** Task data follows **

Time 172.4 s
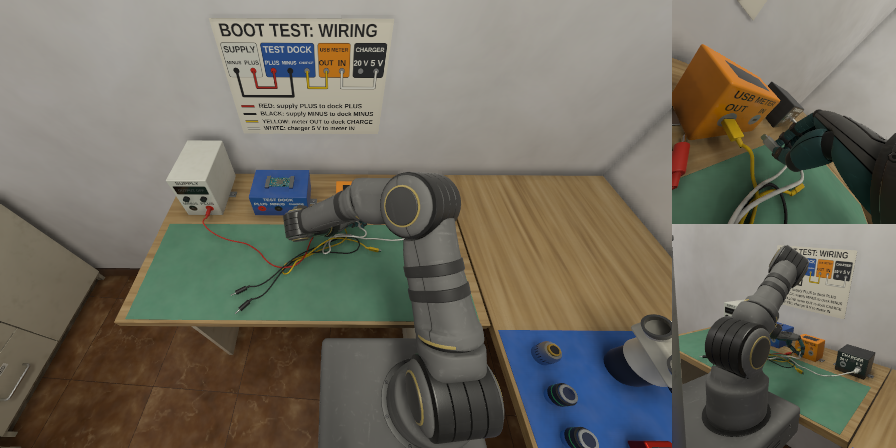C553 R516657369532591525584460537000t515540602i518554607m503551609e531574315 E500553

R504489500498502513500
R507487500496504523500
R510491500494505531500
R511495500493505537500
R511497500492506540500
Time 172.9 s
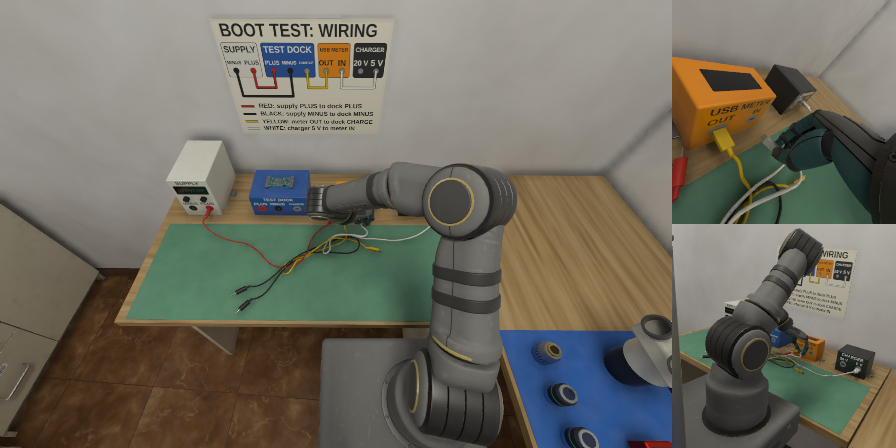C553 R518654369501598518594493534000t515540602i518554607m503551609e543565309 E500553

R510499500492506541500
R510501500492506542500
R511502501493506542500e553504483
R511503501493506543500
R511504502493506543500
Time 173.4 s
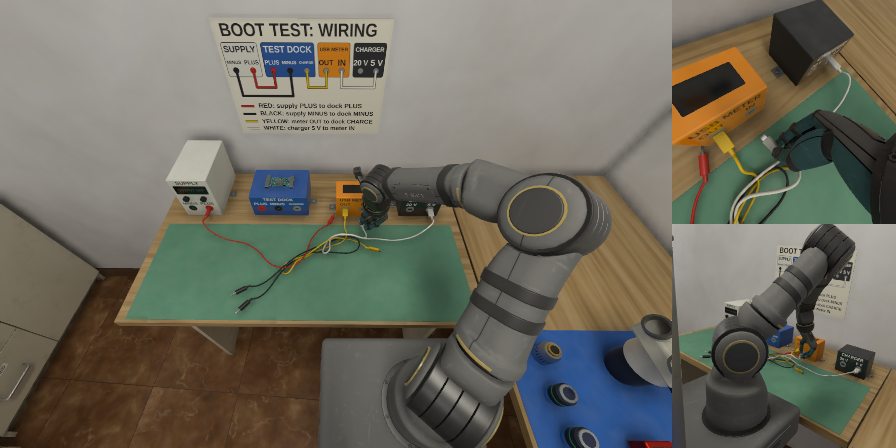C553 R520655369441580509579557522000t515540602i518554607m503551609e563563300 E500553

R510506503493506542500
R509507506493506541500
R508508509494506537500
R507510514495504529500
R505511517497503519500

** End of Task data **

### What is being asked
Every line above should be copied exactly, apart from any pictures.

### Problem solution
Time 172.4 s
C553 R516657369532591525584460537000t515540602i518554607m503551609e531574315 E500553

R504489500498502513500
R507487500496504523500
R510491500494505531500
R511495500493505537500
R511497500492506540500
Time 172.9 s
C553 R518654369501598518594493534000t515540602i518554607m503551609e543565309 E500553

R510499500492506541500
R510501500492506542500
R511502501493506542500e553504483
R511503501493506543500
R511504502493506543500
Time 173.4 s
C553 R520655369441580509579557522000t515540602i518554607m503551609e563563300 E500553

R510506503493506542500
R509507506493506541500
R508508509494506537500
R507510514495504529500
R505511517497503519500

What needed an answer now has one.